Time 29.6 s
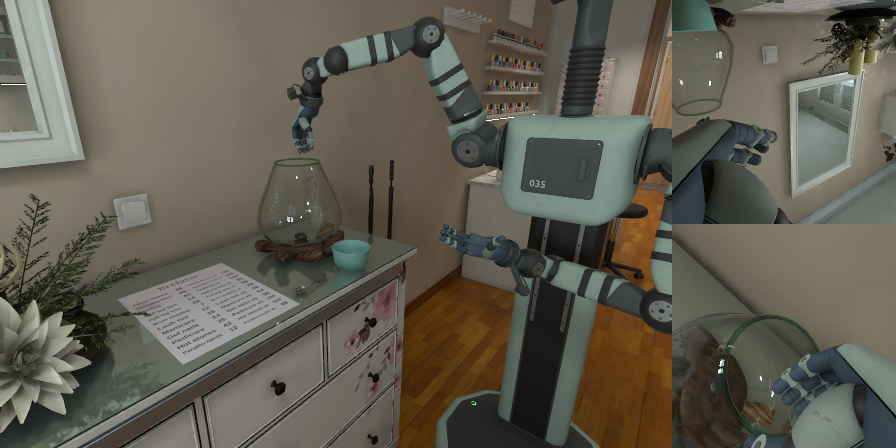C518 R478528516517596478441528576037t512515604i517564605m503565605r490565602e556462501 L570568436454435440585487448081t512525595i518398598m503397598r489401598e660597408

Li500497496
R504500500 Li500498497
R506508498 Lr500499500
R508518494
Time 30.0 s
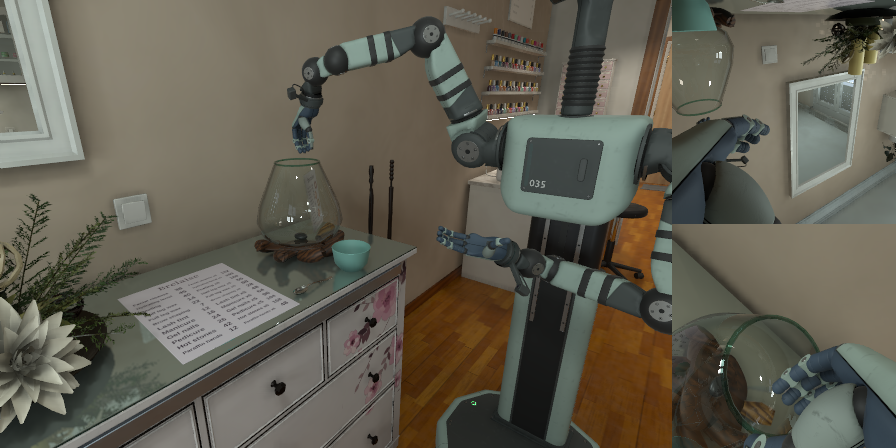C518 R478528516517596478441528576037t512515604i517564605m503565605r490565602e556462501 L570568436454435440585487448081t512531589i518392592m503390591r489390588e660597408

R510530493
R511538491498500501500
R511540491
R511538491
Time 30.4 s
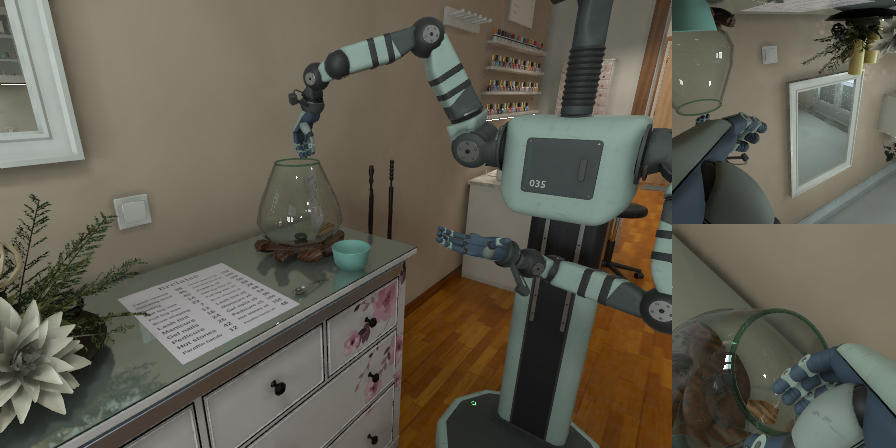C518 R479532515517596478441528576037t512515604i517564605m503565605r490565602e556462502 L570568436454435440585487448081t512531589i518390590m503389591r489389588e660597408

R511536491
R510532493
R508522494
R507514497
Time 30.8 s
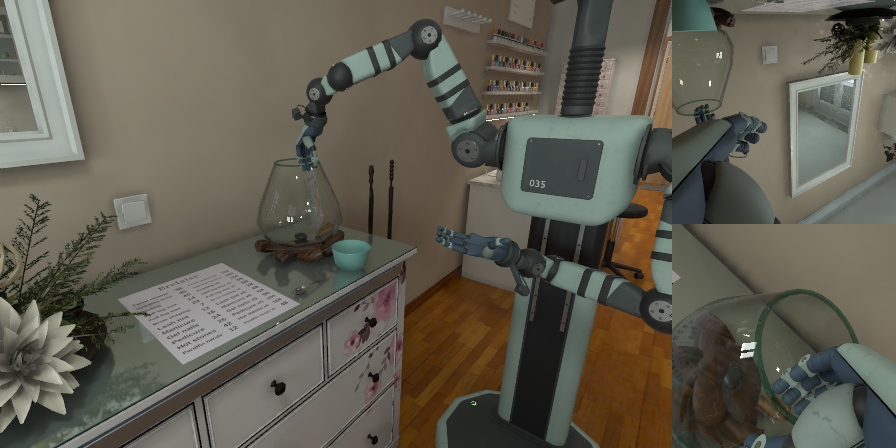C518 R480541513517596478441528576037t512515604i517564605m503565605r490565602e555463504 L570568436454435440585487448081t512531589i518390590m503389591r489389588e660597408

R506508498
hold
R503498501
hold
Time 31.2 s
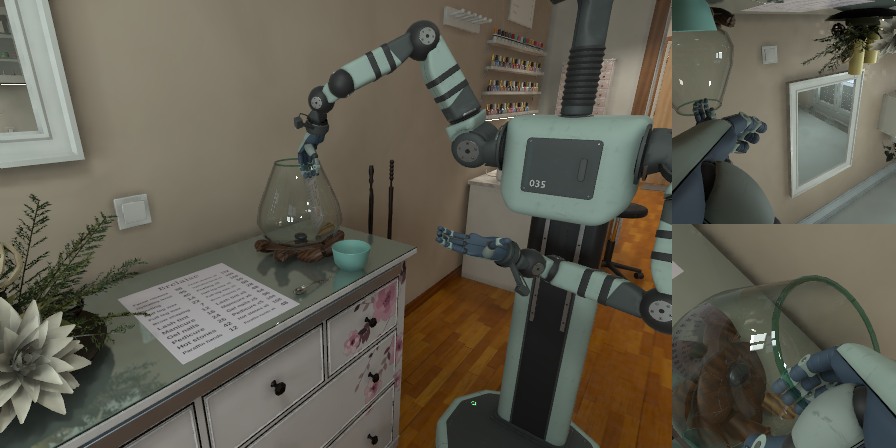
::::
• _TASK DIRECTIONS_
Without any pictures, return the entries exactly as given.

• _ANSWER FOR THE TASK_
Time 29.6 s
C518 R478528516517596478441528576037t512515604i517564605m503565605r490565602e556462501 L570568436454435440585487448081t512525595i518398598m503397598r489401598e660597408

Li500497496
R504500500 Li500498497
R506508498 Lr500499500
R508518494
Time 30.0 s
C518 R478528516517596478441528576037t512515604i517564605m503565605r490565602e556462501 L570568436454435440585487448081t512531589i518392592m503390591r489390588e660597408

R510530493
R511538491498500501500
R511540491
R511538491
Time 30.4 s
C518 R479532515517596478441528576037t512515604i517564605m503565605r490565602e556462502 L570568436454435440585487448081t512531589i518390590m503389591r489389588e660597408

R511536491
R510532493
R508522494
R507514497
Time 30.8 s
C518 R480541513517596478441528576037t512515604i517564605m503565605r490565602e555463504 L570568436454435440585487448081t512531589i518390590m503389591r489389588e660597408

R506508498
hold
R503498501
hold
Time 31.2 s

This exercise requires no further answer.